Collective bargaining in Iceland: sharing the spoils without spoiling the shares
by Urban Sila, Iceland Desk, OECD Economics Department
Icelandic labour market is flexible with high labour market participation, low unemployment, and labour supply dynamically responds to the economic cycle. Iceland is the most highly unionised country in the OECD and wage bargaining is a cornerstone of the economy. Strong unions have contributed to very low inequality, high inclusiveness and gender balance. Successful social pacts have protected the lowest paid workers during crises, and on occasion helped fight inflation.
Paradoxically, however, the Icelandic bargaining model has been less successful in times of economic boom, and Iceland suffers from recurrent bursts of social tensions and labour unrest. During such periods trade unions approach collective rounds fragmented and with little regard for wider consequences of their demands. Wage demands by one union trigger topping-up demands by others, resulting in excessive awards. Recently, Iceland has again experienced a period of elevated tensions. In the 2015 bargaining round, doctors and teachers obtained three-year wage awards of around 25-30%, which led to demands by other unions for 50% pay increases. A bitter dispute erupted resulting in negotiated three-year nominal wage awards – that set the minimum over the settlement period – of more than 20% on average. Wages have been rising steeply ever since and together with króna appreciation, this has caused external competitiveness to plummet (Figure 1).

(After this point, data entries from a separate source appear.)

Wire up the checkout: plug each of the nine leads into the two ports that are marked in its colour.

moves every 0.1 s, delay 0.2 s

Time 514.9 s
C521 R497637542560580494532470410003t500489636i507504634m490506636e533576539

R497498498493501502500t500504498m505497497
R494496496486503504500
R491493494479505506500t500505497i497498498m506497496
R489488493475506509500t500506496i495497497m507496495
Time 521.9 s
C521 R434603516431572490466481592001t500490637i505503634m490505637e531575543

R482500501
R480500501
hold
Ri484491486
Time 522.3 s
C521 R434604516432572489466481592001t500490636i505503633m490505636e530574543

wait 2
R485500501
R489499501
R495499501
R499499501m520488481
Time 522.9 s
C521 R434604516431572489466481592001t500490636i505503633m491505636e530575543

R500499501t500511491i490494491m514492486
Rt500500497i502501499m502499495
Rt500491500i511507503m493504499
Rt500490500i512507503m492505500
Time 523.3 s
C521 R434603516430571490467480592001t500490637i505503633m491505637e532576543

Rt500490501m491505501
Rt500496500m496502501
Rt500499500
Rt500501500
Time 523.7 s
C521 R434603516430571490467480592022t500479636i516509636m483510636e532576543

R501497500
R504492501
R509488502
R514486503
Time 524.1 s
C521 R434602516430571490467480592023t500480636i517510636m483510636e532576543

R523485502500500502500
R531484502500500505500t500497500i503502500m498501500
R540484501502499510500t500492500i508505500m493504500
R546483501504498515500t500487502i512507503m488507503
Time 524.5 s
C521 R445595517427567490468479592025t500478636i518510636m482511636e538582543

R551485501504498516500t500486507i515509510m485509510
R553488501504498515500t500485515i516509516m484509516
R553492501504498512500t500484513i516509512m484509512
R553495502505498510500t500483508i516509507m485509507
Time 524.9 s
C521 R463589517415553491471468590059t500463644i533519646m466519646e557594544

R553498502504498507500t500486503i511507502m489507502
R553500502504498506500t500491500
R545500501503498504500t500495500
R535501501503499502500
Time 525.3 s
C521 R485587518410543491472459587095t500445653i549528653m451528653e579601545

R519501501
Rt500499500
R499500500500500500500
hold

Iceland is a very small open economy prone to boom and bust cycles, and the pro-cyclical wage pressures add fuel to these harmful dynamics. The recently released OECD Economic Survey of Iceland 2017 argues for changes to the structure of collective bargaining to help sustain the benefits of the system for future generations.
Labour negotiations often break down because parties differ in their view of the economy. They frequently disagree even on what exactly has been agreed in the past. Iceland has been through a challenging decade during which trust in politicians and among the social partners has been undermined. Trust and mutual respect can however be rebuilt by active and regular participation of the social partners in a tripartite macroeconomic council – to discuss issues of collective bargaining, welfare policy and social reform. Greater trust can also be fostered by setting up a “technical committee” that can provide impartial and accurate statistics on wages, economy, productivity and competitiveness to be used as a reference point in negotiations.
Wage coordination in Iceland is low. Labour unions tend to be very small and a large number of agreements need to be reached, creating the potential for co-ordination failure. Other countries ensure wage coordination for example by letting the sector that is exposed to foreign competition negotiate first, while other sectors follow (Nordic countries), or by linking wage increases to developments in neighbouring countries, to maintain competitiveness (Belgium). Recognising the Iceland specific context, the OECD Survey proposes that at the beginning of each negotiation round peak worker and employer organisations together issue “wage guidelines”, taking into account the information provided by the technical committee.
A strong role of the state mediator is needed, however, to underpin such a system. The Icelandic state mediator is relatively weak compared to other Nordic systems. The state mediator should be seen as a promotor and protector of the wage guidelines and when issuing conciliation proposals, they should be in line with the wage guidelines.
Holden, S. (2016), “A new model for wage formation in Iceland”, Report commissioned by the SALEK group, preliminary version, 9 August 2016, mimeo.
OECD (2017), OECD Economic Surveys: Iceland 2017, OECD Publishing, Paris.
OECD (2015), OECD Economic Surveys: Iceland 2015, OECD Publishing, Paris.